寶兒 发表于 2011-7-4 16:10:15

自我的力量

来自百合深渊

很想写写比尔波特——《空谷幽兰》《禅的行囊》的作者,出自一种感恩情绪,感谢他在我的心理困境中,带给我的整饬和洁净感。我并不认为他对宗教的探索多么深邃,有些地方甚至让我觉得见解粗陋,混合着一种老外对异域文化笨拙的臆想,比如他以为隐士就是“在松下,在尘世外,靠着月光,大麻和芋头过活。除了山之外,他们只需要泥土,茅屋,瓜田,茶树,风雨晦冥时的片刻小憩”。

我仔细想了几天,发现自己沉迷的,是那种“自我的力量”。“执着”这个词,一般人总会把它想的落墨浓重,铿锵激越,充满对峙和角力的血色弥漫。而在我看来,“执着”的味道,却是风味淡静,清风徐来,有种大隐隐于心的安然。
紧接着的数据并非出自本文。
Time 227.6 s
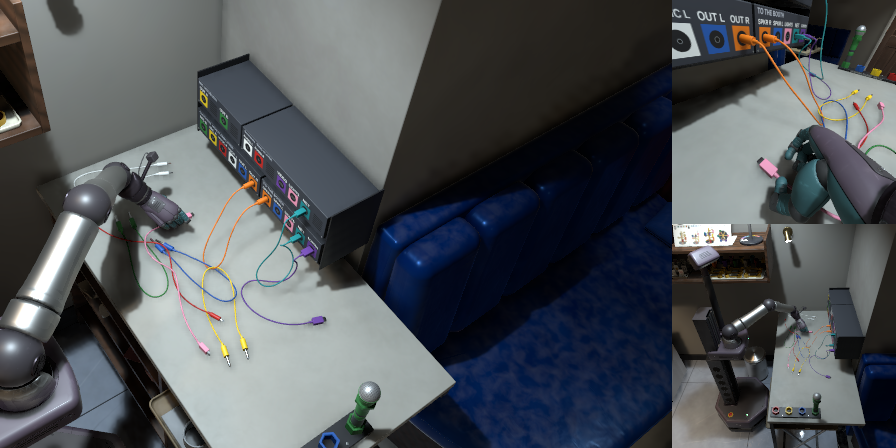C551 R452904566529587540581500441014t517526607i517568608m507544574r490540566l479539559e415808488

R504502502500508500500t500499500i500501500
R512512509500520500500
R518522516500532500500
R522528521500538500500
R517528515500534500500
因为“执着”的对象,往往难求,如果不是用低耗节能的方式,根本无法支撑长线的投入。

比如比尔波特,因为他安守内心一隅,与世无争,所以非常落魄,他平时就是翻译佛经,偶然带队做临时导游,两个孩子因为贫困而中止了学业,写《空谷幽兰》时,中国大陆刚刚解禁,所有人都对他说,所谓“隐士”这种生物,早已是历史名词。他不信,就靠着一股子执念走访各地。写《禅的行囊》时,古尔海姆奖金都没下来,他是靠透支信用卡来到中国的。而他遍访名山,爬上险峻的华山贺老洞去找隐士修身之所的执着,我想,那些以研究宗教为职业,靠它谋生的人,不一定能做到。
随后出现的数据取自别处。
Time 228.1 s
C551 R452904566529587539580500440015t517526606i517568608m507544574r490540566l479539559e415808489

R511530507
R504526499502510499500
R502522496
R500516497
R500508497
如果比尔波特不是去寻找隐士,而是臭鼬或是红松鼠,也不会改变我对他的喜欢。在我看来,这两本书无关佛教或禅宗,它们更像是一本清心版的《在路上》,那种寻根加公路文学的气息,和自由流动,犹如清风流水环绕远山那样,不被社会秩序包容却依附内心,柔软的坚定,让我欢喜。《在路上》是重金属味的,喧嚣的鼓点和亢奋的节奏让我受惊,而老波特,那哒哒不止,孤身前往,不打扰任何人的脚步,反倒让人舒缓安心。
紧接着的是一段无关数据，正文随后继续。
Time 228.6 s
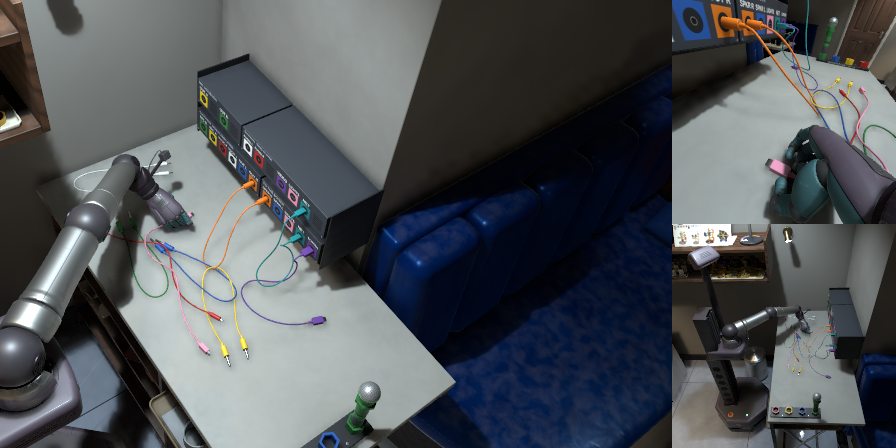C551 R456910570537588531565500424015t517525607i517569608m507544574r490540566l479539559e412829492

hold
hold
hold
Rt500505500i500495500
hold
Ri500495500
再说另外一个隐于心的:陶渊明,他和他的名字真般配。陶,慢慢的修冶,渊,有挣扎的苦味,想想他的五次出仕又辞官,生逢乱世,空有鸿鹄之志,无处施展,儒家教“士”要救国,可是上层统衣物,其中一治阶衣物,其中一级昏聩不堪,他先后在刘裕和恒玄手下干过,这二人后来都做了逆臣。他不愿意与他们同流,只好独善其身。不过,“莫信诗人竟平淡,二分梁莆一分骚。”他和阮籍一样,亦有怨愤。但是,阮籍更象野风,劈面而来,凌空而去 。陶渊明却象水。实体的,可触的情绪流。读他,象把手伸进水里。小时候,是活泼明丽的小溪,“少年罕人事,游好在六经”,小孩子没杂念啊,读书多用心,游于艺,象玩一样。“少时壮且厉”,这句诗真牛,壮和厉,这两个字里,都有漫漶的荷尔蒙味道。壮是体力的勃发,厉是精神的,太贴切了也。

他稍稍手头宽裕些,就把钱存在酒馆里,痛饮为快。他过的就是贫士的耕读生活。但是他又不擅长“耕”,常常“旧谷既没,新谷未耕”,落魄到”寒夜无被眠,夏夜常抱饥”。老婆穷的只能穿葛布,孩子没钱读书。可想而知,他们都对他怨愤不已。他的穷,不仅是物质,而是心理困境。还有未对家人尽责任的愧疚。但他的致子书里写“饥冻虽切,违己交病”。这句话很疼,它的意思是:爸爸不愿意受束缚,辞官回家,种田为生,就是苦了你们啊。爸爸对不住你们。但是 ,我确实不能勉强自己,必须顺应本心,否则就会生病的。

我在想的是,当中国人谈及“爱”的时候,他们过分压制了自我的力量,把“自我”混同于“自私”和“自恋”,而这几个词,是同源却不同义的 。中国式的“爱”,是自抑,奉献,把他人当作客体去付出,调和人际,力求一团和气。简言之,与“本心”是相悖的。 而真正的情痴,比如杨过,黄药师,都是无视礼教,很自我的人。为什么呢?其实很简单,自我的人,他的爱,扎根更深,发力更狠,因为和本心同向,所以也更利于持久。这世界上,没有什么能敌得过,挡得住一颗滚烫的真心。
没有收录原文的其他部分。